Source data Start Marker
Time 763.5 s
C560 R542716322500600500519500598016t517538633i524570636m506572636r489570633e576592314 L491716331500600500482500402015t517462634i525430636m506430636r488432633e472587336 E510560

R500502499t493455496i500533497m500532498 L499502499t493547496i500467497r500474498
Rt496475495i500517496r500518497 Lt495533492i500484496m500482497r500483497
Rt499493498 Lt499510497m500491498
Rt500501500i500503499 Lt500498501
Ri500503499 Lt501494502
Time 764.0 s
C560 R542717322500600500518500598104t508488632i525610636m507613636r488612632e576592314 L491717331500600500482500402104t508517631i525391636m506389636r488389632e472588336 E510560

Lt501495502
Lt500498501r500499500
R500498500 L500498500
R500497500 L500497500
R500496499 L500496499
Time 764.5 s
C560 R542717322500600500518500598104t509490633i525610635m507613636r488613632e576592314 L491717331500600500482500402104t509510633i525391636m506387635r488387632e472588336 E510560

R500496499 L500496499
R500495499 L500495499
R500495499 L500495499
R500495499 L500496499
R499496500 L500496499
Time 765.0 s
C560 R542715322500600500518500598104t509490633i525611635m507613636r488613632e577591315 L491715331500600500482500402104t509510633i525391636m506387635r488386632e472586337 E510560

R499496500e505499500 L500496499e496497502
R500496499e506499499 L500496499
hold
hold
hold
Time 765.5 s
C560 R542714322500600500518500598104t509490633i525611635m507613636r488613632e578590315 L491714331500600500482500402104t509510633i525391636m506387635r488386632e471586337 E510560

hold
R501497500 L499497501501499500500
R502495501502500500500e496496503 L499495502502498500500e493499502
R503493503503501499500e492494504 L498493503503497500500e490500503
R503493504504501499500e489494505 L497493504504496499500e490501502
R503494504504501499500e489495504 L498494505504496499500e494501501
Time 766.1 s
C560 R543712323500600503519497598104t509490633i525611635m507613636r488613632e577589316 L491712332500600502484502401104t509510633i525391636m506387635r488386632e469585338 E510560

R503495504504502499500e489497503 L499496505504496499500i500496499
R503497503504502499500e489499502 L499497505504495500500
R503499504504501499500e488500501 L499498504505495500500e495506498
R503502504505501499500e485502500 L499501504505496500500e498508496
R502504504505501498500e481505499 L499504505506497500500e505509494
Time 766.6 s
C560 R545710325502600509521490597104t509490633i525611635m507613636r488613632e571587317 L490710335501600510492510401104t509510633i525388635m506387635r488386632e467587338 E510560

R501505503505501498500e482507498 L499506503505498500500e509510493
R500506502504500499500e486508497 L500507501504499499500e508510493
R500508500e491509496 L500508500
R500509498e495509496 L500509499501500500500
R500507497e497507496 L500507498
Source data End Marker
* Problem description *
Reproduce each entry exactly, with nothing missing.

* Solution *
Time 763.5 s
C560 R542716322500600500519500598016t517538633i524570636m506572636r489570633e576592314 L491716331500600500482500402015t517462634i525430636m506430636r488432633e472587336 E510560

R500502499t493455496i500533497m500532498 L499502499t493547496i500467497r500474498
Rt496475495i500517496r500518497 Lt495533492i500484496m500482497r500483497
Rt499493498 Lt499510497m500491498
Rt500501500i500503499 Lt500498501
Ri500503499 Lt501494502
Time 764.0 s
C560 R542717322500600500518500598104t508488632i525610636m507613636r488612632e576592314 L491717331500600500482500402104t508517631i525391636m506389636r488389632e472588336 E510560

Lt501495502
Lt500498501r500499500
R500498500 L500498500
R500497500 L500497500
R500496499 L500496499
Time 764.5 s
C560 R542717322500600500518500598104t509490633i525610635m507613636r488613632e576592314 L491717331500600500482500402104t509510633i525391636m506387635r488387632e472588336 E510560

R500496499 L500496499
R500495499 L500495499
R500495499 L500495499
R500495499 L500496499
R499496500 L500496499
Time 765.0 s
C560 R542715322500600500518500598104t509490633i525611635m507613636r488613632e577591315 L491715331500600500482500402104t509510633i525391636m506387635r488386632e472586337 E510560

R499496500e505499500 L500496499e496497502
R500496499e506499499 L500496499
hold
hold
hold
Time 765.5 s
C560 R542714322500600500518500598104t509490633i525611635m507613636r488613632e578590315 L491714331500600500482500402104t509510633i525391636m506387635r488386632e471586337 E510560

hold
R501497500 L499497501501499500500
R502495501502500500500e496496503 L499495502502498500500e493499502
R503493503503501499500e492494504 L498493503503497500500e490500503
R503493504504501499500e489494505 L497493504504496499500e490501502
R503494504504501499500e489495504 L498494505504496499500e494501501
Time 766.1 s
C560 R543712323500600503519497598104t509490633i525611635m507613636r488613632e577589316 L491712332500600502484502401104t509510633i525391636m506387635r488386632e469585338 E510560

R503495504504502499500e489497503 L499496505504496499500i500496499
R503497503504502499500e489499502 L499497505504495500500
R503499504504501499500e488500501 L499498504505495500500e495506498
R503502504505501499500e485502500 L499501504505496500500e498508496
R502504504505501498500e481505499 L499504505506497500500e505509494
Time 766.6 s
C560 R545710325502600509521490597104t509490633i525611635m507613636r488613632e571587317 L490710335501600510492510401104t509510633i525388635m506387635r488386632e467587338 E510560

R501505503505501498500e482507498 L499506503505498500500e509510493
R500506502504500499500e486508497 L500507501504499499500e508510493
R500508500e491509496 L500508500
R500509498e495509496 L500509499501500500500
R500507497e497507496 L500507498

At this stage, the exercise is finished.